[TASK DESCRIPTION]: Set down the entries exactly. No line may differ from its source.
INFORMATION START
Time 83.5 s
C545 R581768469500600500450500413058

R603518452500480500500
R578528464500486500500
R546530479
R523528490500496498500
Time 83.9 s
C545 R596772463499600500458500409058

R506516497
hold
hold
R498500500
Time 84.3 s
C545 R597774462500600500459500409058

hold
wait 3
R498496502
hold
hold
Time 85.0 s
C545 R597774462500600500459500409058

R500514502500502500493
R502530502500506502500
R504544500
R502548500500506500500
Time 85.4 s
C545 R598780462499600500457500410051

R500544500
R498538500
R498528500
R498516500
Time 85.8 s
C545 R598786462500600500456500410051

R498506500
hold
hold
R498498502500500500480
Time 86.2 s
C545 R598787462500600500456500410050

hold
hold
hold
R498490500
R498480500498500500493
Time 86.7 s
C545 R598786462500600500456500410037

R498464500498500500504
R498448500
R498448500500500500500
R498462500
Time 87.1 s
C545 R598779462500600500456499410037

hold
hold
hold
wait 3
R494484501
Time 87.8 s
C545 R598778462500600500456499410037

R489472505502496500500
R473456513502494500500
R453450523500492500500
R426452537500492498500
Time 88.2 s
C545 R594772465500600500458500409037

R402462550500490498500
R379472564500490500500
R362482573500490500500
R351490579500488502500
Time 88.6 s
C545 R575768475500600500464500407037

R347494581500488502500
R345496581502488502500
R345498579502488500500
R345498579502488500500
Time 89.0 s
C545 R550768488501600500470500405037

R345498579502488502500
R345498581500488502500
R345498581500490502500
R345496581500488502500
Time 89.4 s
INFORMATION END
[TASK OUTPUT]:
Time 83.5 s
C545 R581768469500600500450500413058

R603518452500480500500
R578528464500486500500
R546530479
R523528490500496498500
Time 83.9 s
C545 R596772463499600500458500409058

R506516497
hold
hold
R498500500
Time 84.3 s
C545 R597774462500600500459500409058

hold
wait 3
R498496502
hold
hold
Time 85.0 s
C545 R597774462500600500459500409058

R500514502500502500493
R502530502500506502500
R504544500
R502548500500506500500
Time 85.4 s
C545 R598780462499600500457500410051

R500544500
R498538500
R498528500
R498516500
Time 85.8 s
C545 R598786462500600500456500410051

R498506500
hold
hold
R498498502500500500480
Time 86.2 s
C545 R598787462500600500456500410050

hold
hold
hold
R498490500
R498480500498500500493
Time 86.7 s
C545 R598786462500600500456500410037

R498464500498500500504
R498448500
R498448500500500500500
R498462500
Time 87.1 s
C545 R598779462500600500456499410037

hold
hold
hold
wait 3
R494484501
Time 87.8 s
C545 R598778462500600500456499410037

R489472505502496500500
R473456513502494500500
R453450523500492500500
R426452537500492498500
Time 88.2 s
C545 R594772465500600500458500409037

R402462550500490498500
R379472564500490500500
R362482573500490500500
R351490579500488502500
Time 88.6 s
C545 R575768475500600500464500407037

R347494581500488502500
R345496581502488502500
R345498579502488500500
R345498579502488500500
Time 89.0 s
C545 R550768488501600500470500405037

R345498579502488502500
R345498581500488502500
R345498581500490502500
R345496581500488502500
Time 89.4 s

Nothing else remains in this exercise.